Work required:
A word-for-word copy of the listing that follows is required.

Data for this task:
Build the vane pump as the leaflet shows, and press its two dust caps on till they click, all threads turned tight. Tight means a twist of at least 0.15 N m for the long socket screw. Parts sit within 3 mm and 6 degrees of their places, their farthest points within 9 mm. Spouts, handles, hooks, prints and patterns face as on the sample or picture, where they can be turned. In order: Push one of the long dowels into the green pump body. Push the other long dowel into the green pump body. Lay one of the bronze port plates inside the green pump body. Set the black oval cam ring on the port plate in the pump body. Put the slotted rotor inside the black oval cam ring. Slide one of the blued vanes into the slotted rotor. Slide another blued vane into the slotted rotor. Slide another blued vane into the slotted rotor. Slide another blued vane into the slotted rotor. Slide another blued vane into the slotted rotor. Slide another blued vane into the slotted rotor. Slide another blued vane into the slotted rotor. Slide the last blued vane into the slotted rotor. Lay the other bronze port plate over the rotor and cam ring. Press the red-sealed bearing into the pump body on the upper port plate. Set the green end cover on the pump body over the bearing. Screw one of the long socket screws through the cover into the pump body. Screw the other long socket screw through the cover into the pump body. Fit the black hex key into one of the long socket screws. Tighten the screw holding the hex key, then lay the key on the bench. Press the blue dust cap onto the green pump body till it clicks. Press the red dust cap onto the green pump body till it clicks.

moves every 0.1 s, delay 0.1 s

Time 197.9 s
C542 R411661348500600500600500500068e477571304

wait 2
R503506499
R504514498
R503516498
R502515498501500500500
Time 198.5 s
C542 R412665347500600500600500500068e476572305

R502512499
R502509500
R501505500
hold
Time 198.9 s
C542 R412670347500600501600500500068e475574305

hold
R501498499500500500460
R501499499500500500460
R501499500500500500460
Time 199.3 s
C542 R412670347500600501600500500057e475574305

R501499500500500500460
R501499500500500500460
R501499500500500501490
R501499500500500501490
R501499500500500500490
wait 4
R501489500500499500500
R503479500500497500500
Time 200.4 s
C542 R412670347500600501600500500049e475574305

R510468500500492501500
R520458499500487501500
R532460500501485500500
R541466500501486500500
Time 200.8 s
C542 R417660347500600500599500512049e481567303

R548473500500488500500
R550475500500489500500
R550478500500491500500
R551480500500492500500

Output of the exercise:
Build the vane pump as the leaflet shows, and press its two dust caps on till they click, all threads turned tight. Tight means a twist of at least 0.15 N m for the long socket screw. Parts sit within 3 mm and 6 degrees of their places, their farthest points within 9 mm. Spouts, handles, hooks, prints and patterns face as on the sample or picture, where they can be turned. In order: Push one of the long dowels into the green pump body. Push the other long dowel into the green pump body. Lay one of the bronze port plates inside the green pump body. Set the black oval cam ring on the port plate in the pump body. Put the slotted rotor inside the black oval cam ring. Slide one of the blued vanes into the slotted rotor. Slide another blued vane into the slotted rotor. Slide another blued vane into the slotted rotor. Slide another blued vane into the slotted rotor. Slide another blued vane into the slotted rotor. Slide another blued vane into the slotted rotor. Slide another blued vane into the slotted rotor. Slide the last blued vane into the slotted rotor. Lay the other bronze port plate over the rotor and cam ring. Press the red-sealed bearing into the pump body on the upper port plate. Set the green end cover on the pump body over the bearing. Screw one of the long socket screws through the cover into the pump body. Screw the other long socket screw through the cover into the pump body. Fit the black hex key into one of the long socket screws. Tighten the screw holding the hex key, then lay the key on the bench. Press the blue dust cap onto the green pump body till it clicks. Press the red dust cap onto the green pump body till it clicks.

moves every 0.1 s, delay 0.1 s

Time 197.9 s
C542 R411661348500600500600500500068e477571304

wait 2
R503506499
R504514498
R503516498
R502515498501500500500
Time 198.5 s
C542 R412665347500600500600500500068e476572305

R502512499
R502509500
R501505500
hold
Time 198.9 s
C542 R412670347500600501600500500068e475574305

hold
R501498499500500500460
R501499499500500500460
R501499500500500500460
Time 199.3 s
C542 R412670347500600501600500500057e475574305

R501499500500500500460
R501499500500500500460
R501499500500500501490
R501499500500500501490
R501499500500500500490
wait 4
R501489500500499500500
R503479500500497500500
Time 200.4 s
C542 R412670347500600501600500500049e475574305

R510468500500492501500
R520458499500487501500
R532460500501485500500
R541466500501486500500
Time 200.8 s
C542 R417660347500600500599500512049e481567303

R548473500500488500500
R550475500500489500500
R550478500500491500500
R551480500500492500500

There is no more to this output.